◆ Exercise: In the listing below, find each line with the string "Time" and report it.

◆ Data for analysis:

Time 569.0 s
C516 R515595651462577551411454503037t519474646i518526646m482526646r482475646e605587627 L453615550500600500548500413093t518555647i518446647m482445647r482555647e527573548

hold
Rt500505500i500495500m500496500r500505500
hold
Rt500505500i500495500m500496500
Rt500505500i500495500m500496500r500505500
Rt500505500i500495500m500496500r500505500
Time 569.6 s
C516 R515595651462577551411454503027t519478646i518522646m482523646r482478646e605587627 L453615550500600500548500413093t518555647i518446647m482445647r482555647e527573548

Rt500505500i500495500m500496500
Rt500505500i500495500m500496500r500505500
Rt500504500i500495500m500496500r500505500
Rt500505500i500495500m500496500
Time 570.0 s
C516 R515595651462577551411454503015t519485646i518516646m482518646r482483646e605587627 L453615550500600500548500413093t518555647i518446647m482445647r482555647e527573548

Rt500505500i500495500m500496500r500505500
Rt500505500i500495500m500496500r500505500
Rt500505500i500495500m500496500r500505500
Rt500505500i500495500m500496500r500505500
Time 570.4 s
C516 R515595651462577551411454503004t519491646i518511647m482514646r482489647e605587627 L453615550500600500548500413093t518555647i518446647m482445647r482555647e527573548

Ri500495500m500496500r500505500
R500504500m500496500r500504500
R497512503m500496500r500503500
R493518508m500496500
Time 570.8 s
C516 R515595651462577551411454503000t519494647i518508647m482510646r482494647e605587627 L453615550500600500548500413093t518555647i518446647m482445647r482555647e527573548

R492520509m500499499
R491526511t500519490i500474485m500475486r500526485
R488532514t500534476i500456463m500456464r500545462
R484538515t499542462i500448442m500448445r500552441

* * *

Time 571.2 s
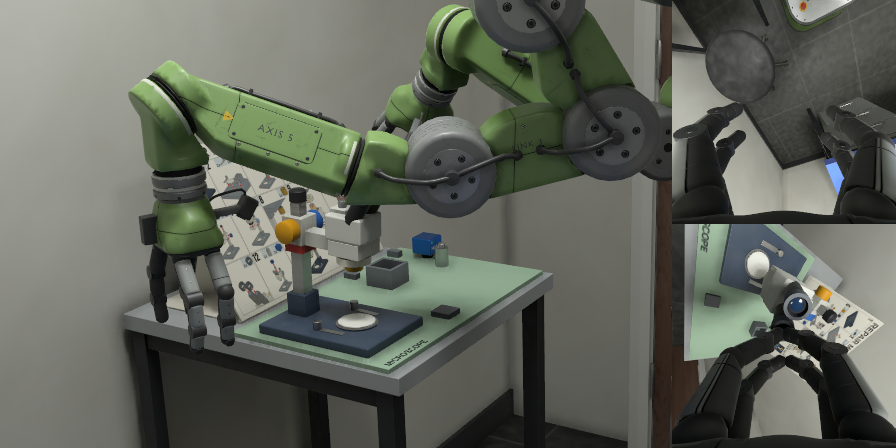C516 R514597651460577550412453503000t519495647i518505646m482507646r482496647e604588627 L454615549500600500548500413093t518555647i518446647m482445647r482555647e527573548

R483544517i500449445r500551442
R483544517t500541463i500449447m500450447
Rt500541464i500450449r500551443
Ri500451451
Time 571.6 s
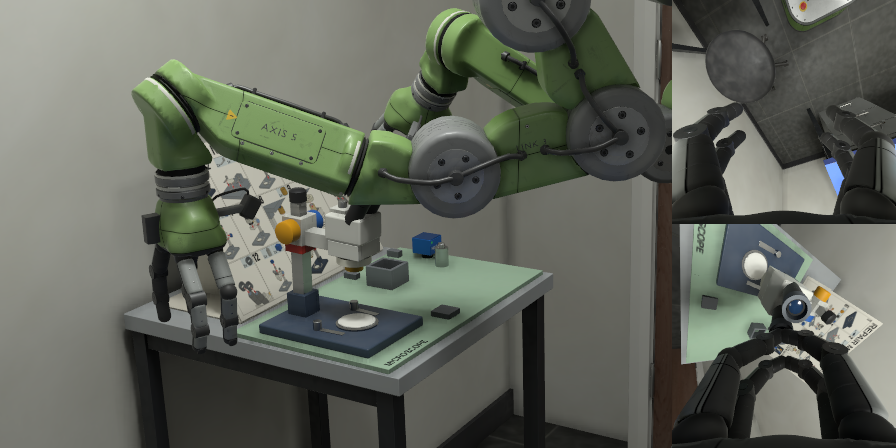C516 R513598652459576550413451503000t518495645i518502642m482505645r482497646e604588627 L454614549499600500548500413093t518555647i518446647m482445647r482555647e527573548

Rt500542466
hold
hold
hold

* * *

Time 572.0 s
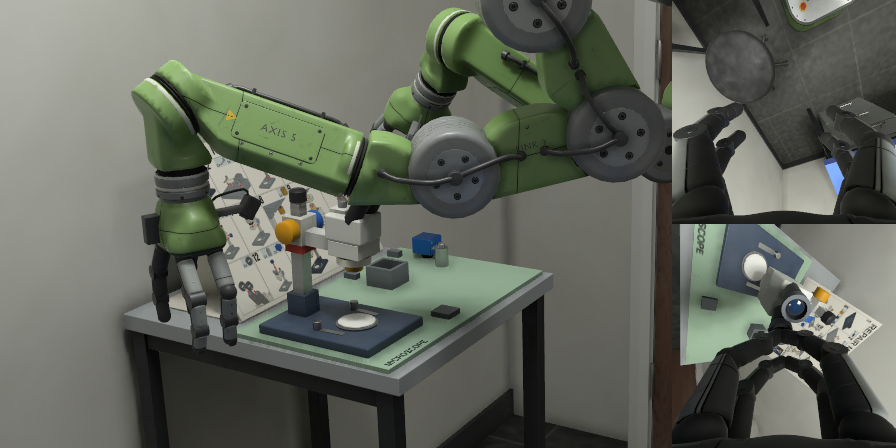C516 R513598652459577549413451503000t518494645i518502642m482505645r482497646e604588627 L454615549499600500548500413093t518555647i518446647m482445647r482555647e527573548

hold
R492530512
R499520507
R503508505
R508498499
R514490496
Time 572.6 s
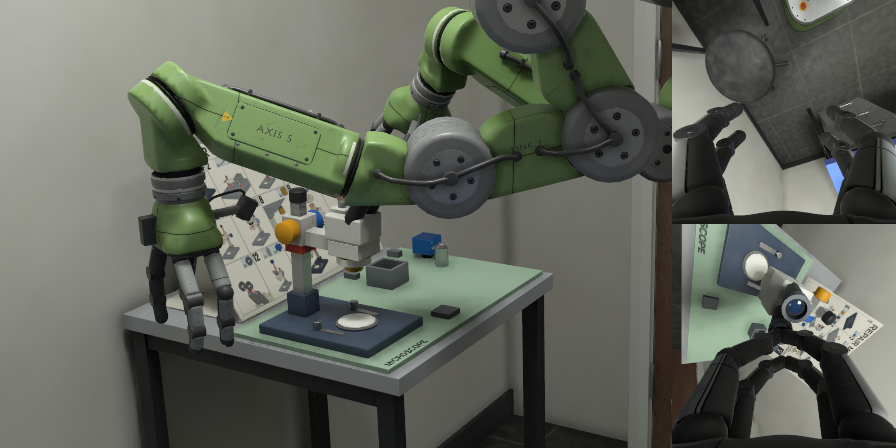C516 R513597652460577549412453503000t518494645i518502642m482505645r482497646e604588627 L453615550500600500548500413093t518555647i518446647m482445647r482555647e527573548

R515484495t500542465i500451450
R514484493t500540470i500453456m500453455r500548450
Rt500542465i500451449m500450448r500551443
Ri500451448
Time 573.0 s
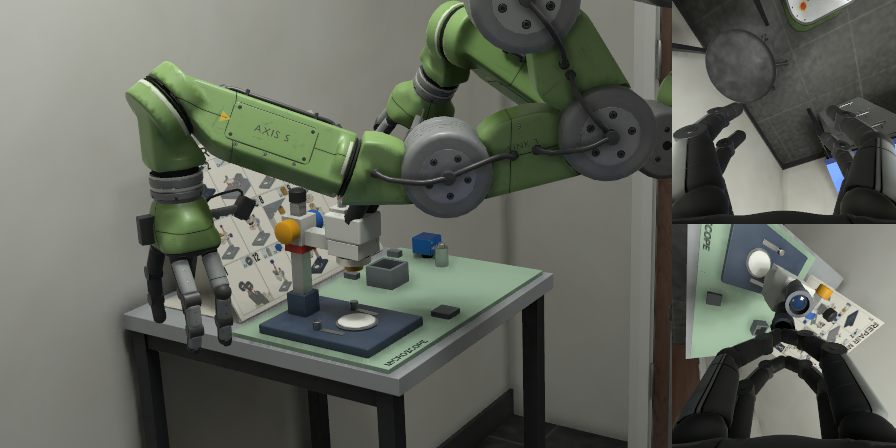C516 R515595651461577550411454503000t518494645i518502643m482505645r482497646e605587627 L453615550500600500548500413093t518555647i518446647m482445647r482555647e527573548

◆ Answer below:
Time 569.0 s
Time 569.6 s
Time 570.0 s
Time 570.4 s
Time 570.8 s
Time 571.2 s
Time 571.6 s
Time 572.0 s
Time 572.6 s
Time 573.0 s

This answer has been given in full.